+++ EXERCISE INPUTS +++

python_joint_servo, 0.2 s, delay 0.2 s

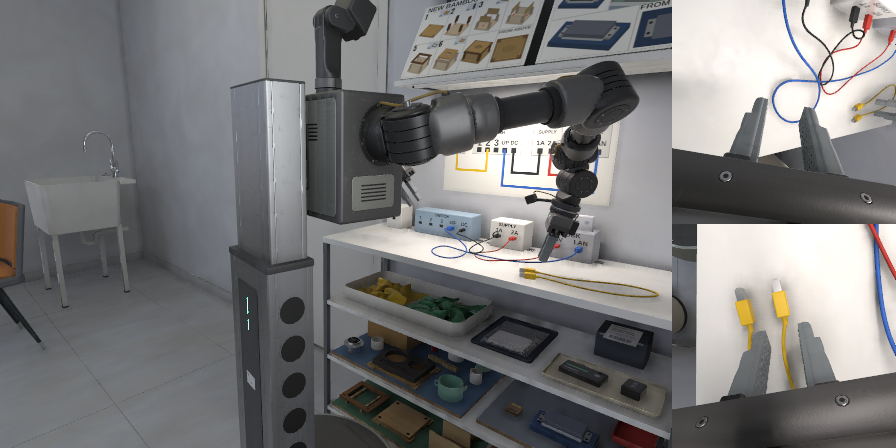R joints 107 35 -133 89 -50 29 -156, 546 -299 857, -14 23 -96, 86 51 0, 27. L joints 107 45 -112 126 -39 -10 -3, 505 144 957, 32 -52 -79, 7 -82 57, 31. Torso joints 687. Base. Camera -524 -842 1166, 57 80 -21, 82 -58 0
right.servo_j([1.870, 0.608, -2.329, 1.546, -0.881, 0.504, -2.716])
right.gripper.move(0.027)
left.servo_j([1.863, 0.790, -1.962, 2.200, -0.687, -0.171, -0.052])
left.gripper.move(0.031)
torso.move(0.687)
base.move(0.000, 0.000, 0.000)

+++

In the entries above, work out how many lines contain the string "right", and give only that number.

2